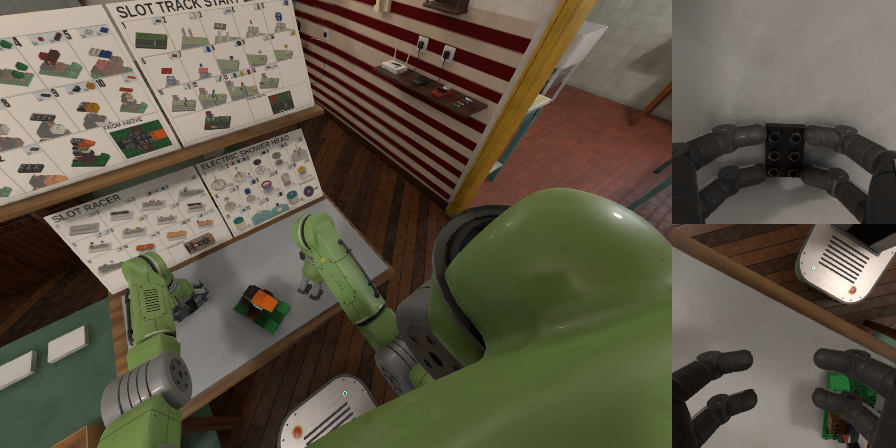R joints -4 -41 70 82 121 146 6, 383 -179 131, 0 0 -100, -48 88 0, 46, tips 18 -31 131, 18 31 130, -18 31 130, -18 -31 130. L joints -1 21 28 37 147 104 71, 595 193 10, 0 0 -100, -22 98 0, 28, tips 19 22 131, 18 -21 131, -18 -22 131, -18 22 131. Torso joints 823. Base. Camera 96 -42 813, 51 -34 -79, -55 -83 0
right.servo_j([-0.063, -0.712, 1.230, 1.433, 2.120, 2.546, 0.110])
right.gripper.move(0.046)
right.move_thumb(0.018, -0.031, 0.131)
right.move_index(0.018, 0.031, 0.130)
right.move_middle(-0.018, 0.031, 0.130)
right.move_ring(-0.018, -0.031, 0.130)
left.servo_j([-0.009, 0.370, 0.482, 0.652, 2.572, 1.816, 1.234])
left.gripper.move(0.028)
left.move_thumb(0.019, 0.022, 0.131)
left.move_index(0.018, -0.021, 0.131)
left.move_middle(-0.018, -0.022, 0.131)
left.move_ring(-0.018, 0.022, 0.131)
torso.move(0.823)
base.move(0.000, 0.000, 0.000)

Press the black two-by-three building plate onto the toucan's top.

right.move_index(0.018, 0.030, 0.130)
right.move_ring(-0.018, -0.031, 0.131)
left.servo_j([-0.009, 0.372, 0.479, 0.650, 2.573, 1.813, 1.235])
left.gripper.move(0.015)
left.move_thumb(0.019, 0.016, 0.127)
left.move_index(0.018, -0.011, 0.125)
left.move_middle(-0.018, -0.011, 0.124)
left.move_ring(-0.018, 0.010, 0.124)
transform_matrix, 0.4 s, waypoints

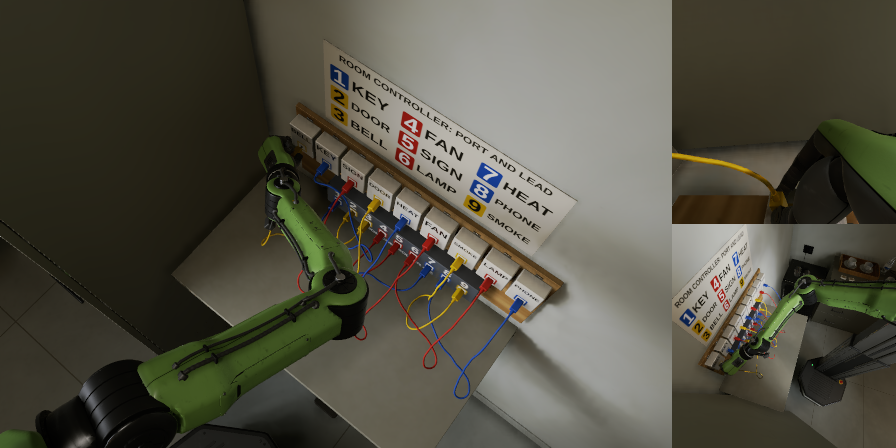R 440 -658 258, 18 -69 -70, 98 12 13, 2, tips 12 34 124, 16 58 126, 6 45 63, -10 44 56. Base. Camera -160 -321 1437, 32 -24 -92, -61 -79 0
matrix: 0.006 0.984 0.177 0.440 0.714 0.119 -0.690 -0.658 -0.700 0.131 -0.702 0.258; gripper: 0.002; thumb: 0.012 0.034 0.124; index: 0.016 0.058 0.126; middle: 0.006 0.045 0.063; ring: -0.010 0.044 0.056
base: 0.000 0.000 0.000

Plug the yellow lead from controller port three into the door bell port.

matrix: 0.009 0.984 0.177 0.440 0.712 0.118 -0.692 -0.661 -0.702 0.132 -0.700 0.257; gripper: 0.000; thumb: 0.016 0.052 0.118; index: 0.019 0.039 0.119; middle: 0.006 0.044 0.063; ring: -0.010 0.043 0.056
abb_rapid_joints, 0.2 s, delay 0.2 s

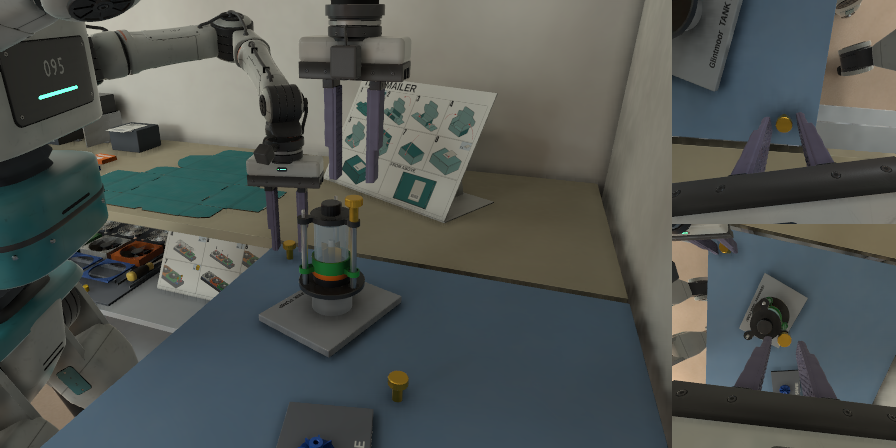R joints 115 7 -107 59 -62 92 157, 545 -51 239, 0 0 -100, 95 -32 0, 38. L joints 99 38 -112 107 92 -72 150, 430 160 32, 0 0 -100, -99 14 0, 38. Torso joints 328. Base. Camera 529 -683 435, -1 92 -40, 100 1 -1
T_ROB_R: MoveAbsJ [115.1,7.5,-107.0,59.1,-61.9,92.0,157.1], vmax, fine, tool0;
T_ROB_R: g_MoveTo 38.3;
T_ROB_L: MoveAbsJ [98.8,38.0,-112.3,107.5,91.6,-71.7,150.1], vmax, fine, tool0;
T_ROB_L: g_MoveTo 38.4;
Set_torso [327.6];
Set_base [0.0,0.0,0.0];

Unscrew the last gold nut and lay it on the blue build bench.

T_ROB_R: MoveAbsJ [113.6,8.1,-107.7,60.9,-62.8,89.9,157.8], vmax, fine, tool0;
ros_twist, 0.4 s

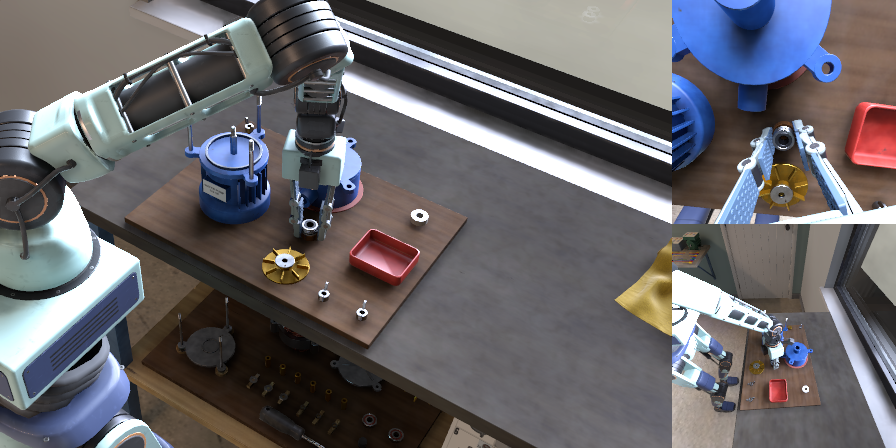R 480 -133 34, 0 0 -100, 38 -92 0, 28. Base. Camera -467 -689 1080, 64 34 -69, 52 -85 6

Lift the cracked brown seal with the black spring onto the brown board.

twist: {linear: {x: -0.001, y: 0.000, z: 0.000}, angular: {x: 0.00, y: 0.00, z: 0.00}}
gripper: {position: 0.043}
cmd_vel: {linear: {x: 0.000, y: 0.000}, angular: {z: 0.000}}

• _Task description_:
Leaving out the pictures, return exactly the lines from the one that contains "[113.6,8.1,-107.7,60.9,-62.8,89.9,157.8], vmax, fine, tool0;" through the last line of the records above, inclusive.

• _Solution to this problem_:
T_ROB_R: MoveAbsJ [113.6,8.1,-107.7,60.9,-62.8,89.9,157.8], vmax, fine, tool0;
ros_twist, 0.4 s

R 480 -133 34, 0 0 -100, 38 -92 0, 28. Base. Camera -467 -689 1080, 64 34 -69, 52 -85 6

Lift the cracked brown seal with the black spring onto the brown board.

twist: {linear: {x: -0.001, y: 0.000, z: 0.000}, angular: {x: 0.00, y: 0.00, z: 0.00}}
gripper: {position: 0.043}
cmd_vel: {linear: {x: 0.000, y: 0.000}, angular: {z: 0.000}}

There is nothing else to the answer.